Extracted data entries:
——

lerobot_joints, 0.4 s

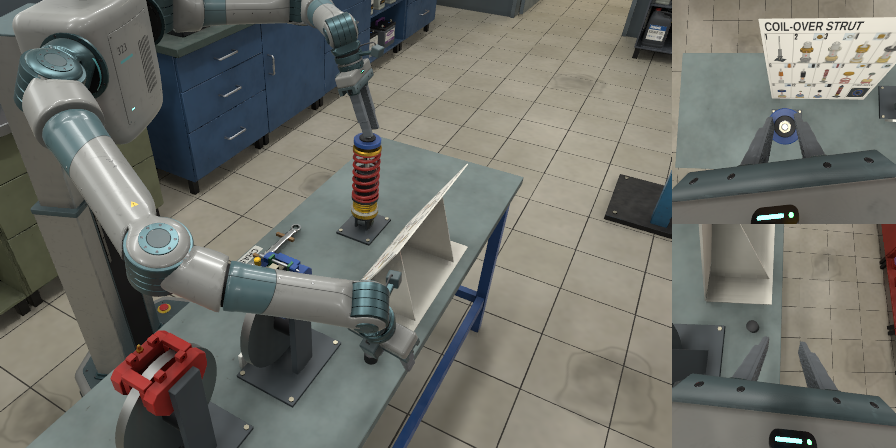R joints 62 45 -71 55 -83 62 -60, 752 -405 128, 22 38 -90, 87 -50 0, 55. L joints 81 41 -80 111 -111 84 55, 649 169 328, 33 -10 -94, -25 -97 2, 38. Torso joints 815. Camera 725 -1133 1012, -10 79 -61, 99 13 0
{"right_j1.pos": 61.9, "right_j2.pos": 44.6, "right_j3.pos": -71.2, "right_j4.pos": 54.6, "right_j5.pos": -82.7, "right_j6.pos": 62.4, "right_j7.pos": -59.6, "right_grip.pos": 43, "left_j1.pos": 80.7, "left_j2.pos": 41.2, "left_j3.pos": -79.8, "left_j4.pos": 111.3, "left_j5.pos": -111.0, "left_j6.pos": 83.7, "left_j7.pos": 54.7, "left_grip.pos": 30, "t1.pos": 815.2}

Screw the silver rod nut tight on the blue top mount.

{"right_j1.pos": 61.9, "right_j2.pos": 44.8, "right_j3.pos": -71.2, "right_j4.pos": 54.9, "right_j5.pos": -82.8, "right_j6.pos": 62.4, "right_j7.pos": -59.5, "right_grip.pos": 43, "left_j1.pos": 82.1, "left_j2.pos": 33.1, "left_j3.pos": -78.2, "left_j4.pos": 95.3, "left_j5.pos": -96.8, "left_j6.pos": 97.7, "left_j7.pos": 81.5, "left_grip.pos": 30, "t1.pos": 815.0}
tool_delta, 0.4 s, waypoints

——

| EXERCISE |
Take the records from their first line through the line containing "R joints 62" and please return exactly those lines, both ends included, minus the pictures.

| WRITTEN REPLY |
lerobot_joints, 0.4 s

R joints 62 45 -71 55 -83 62 -60, 752 -405 128, 22 38 -90, 87 -50 0, 55. L joints 81 41 -80 111 -111 84 55, 649 169 328, 33 -10 -94, -25 -97 2, 38. Torso joints 815. Camera 725 -1133 1012, -10 79 -61, 99 13 0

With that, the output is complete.